I need to answer some questions I have about the behavior of a couple things. Could you please help me?
For systems that don't allow communication with Kafka I have a Logstash that makes this communication, this works perfectly. Send at a good speed, and swallows the peaks with relative ease.
-How can I improve the efficiency of this output and of this Logstash in reality?
-What is the most efficient topic configuration? (We are currently considering the possibility of two topics, one group of producers and one group of consumers per customer).
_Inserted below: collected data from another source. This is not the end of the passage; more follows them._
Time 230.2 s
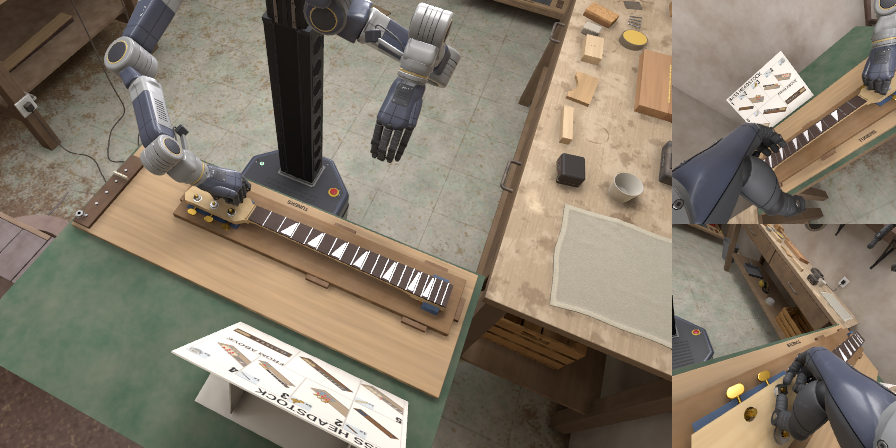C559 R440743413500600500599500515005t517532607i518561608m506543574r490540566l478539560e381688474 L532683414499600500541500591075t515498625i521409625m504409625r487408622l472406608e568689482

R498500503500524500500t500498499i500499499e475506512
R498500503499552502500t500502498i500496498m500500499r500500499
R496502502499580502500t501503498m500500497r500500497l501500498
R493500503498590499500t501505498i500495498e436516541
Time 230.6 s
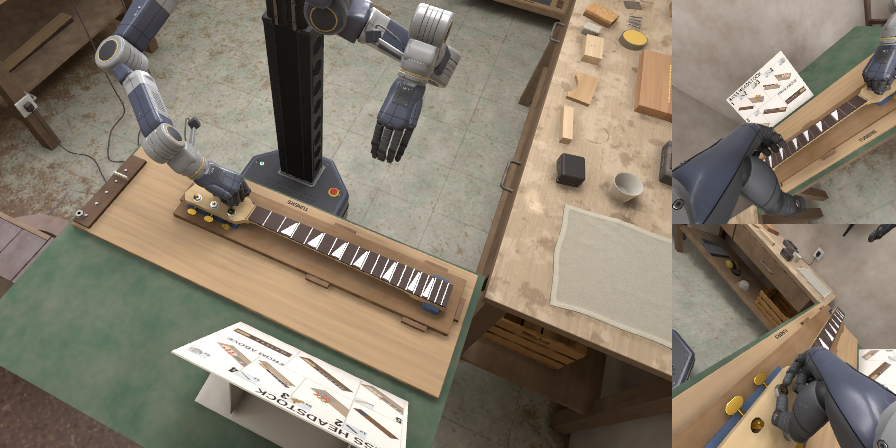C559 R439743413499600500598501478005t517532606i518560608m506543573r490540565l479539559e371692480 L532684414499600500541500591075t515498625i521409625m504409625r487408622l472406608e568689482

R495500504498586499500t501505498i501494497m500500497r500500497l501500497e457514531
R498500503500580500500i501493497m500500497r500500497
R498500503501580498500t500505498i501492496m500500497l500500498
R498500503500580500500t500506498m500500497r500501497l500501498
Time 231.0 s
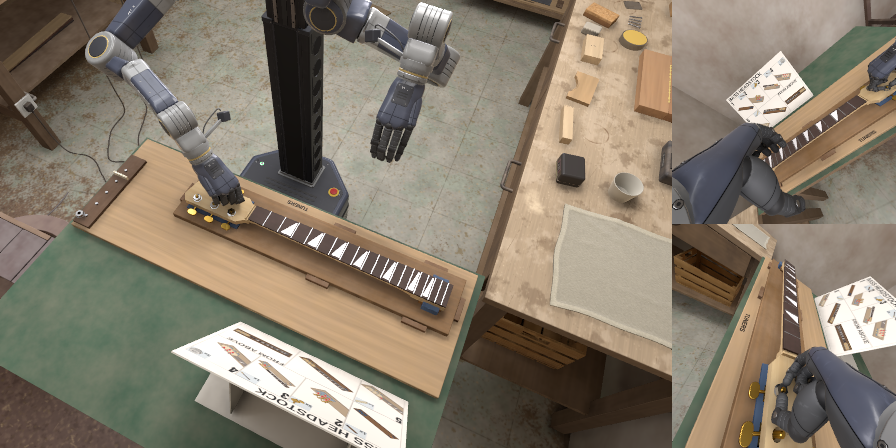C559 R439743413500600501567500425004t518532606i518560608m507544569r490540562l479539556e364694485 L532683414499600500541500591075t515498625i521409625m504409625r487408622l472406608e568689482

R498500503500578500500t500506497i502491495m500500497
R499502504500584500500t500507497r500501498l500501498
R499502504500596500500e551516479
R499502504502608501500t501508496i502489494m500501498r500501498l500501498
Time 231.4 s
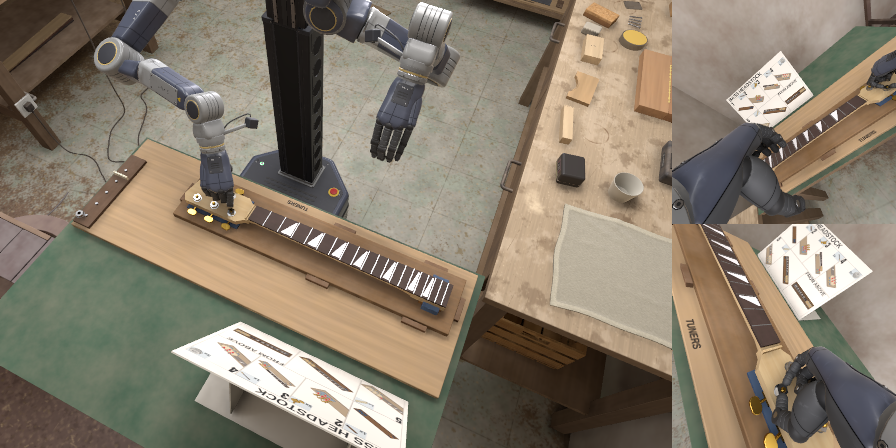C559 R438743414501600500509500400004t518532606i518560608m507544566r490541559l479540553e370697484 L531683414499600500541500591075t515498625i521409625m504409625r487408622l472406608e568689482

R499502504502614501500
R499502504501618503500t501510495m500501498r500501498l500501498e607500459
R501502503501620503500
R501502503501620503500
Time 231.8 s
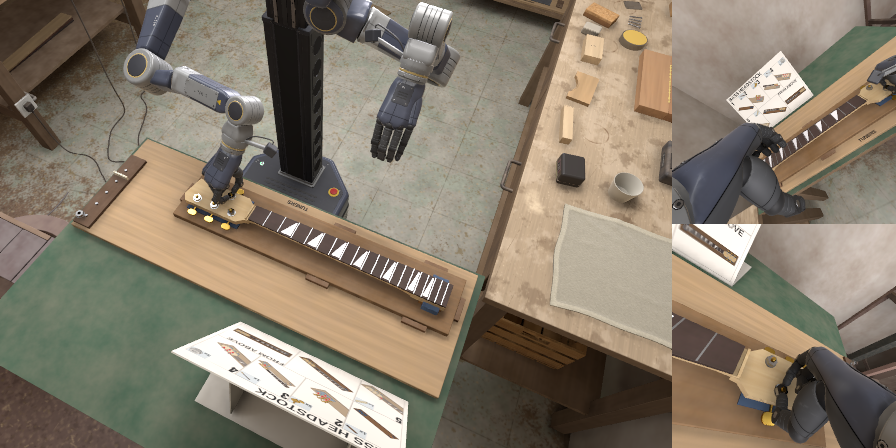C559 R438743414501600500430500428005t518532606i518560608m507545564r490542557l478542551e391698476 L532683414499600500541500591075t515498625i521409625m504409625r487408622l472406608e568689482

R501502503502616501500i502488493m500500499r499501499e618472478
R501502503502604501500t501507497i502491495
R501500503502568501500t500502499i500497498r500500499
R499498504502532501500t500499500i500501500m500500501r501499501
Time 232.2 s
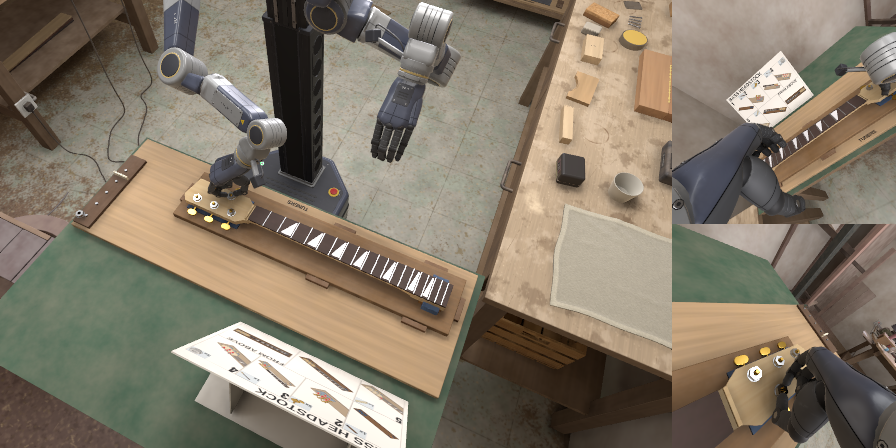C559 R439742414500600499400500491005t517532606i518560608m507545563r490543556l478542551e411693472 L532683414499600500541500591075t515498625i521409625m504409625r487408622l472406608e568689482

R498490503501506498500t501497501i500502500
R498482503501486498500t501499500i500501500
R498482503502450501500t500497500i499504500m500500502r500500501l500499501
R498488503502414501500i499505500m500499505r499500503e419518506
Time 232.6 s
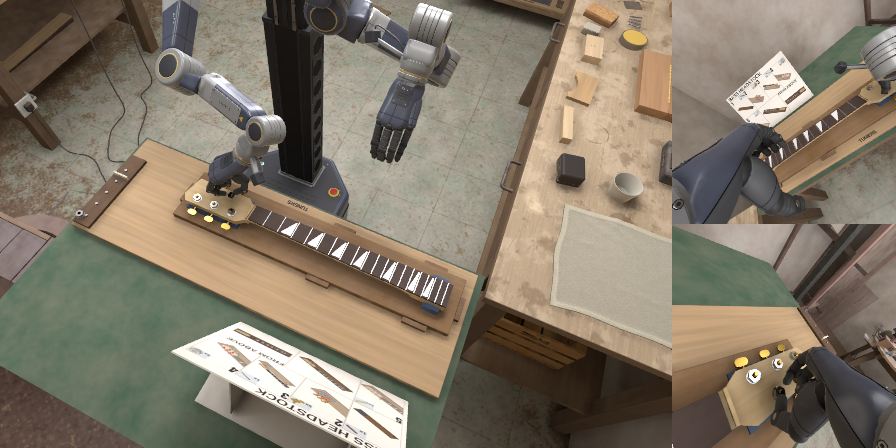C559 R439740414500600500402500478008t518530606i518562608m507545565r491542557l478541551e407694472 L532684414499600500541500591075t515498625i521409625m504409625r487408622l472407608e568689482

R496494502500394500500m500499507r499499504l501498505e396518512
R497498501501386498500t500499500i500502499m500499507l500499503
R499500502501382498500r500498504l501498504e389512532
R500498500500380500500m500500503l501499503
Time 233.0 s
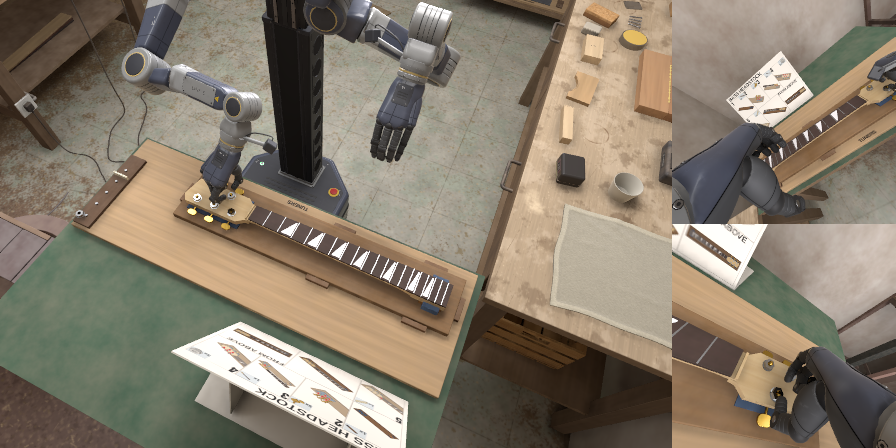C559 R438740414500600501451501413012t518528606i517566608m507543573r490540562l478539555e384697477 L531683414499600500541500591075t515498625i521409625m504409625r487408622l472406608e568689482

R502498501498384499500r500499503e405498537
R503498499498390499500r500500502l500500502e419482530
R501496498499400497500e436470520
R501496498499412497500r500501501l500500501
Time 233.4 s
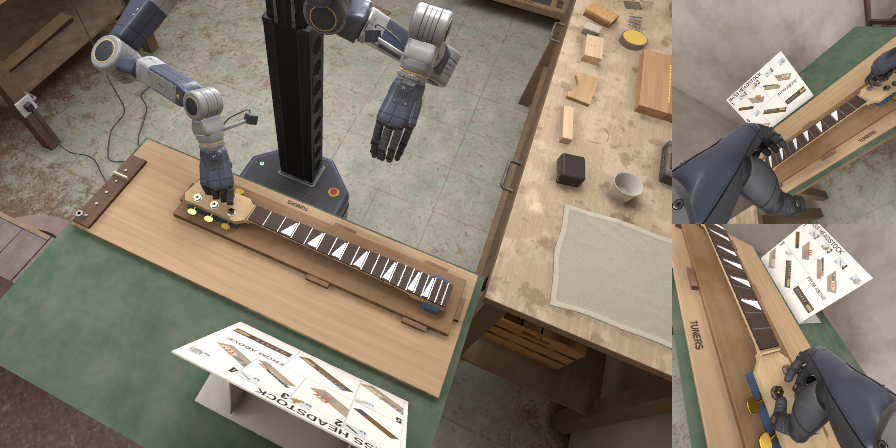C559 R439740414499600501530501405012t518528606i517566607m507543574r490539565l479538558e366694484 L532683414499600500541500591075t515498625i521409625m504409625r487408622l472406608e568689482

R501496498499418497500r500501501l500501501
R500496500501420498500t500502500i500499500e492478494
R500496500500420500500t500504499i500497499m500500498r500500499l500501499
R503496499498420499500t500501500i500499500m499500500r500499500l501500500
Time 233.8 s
The second Logstash is the one that would perform all the mapping and would have RAM and processor to spare, but it takes a lot to consume the events stored in Kafka, even without carrying out any mapping or filtering.
I have modified the input, choosing the pipe plugin with the Kafka consumer command, and uploading the autocommit to 1 minute to increase its performance, but even with resources to spare, it does not go to the rhythm that I would like ... And leaves too many events in Kafka.
-How could you maximize this Logstash to verify the speed at which it is able to assimilate logs (obviating its integration with Kafka perhaps)?
-How can I perfect those Kafka input plugins ?, because here is where I see most problems with SIEM...
The cluster with which I am practicing has three master nodes, three data nodes, and two client nodes (to redound Kibana). It works perfect everything, but I have several doubts about it:
- Regarding the number of indexes, types, shards and replicas.
-What would be the optimum configuration here to maximize profitability, both search time and storage? I have to find a good balance in both, especially for AllInOne environments. -Would you have a relationship "indexes-types-shards" -> "speed" -> "size-storage"? I'm pretty confused about it ...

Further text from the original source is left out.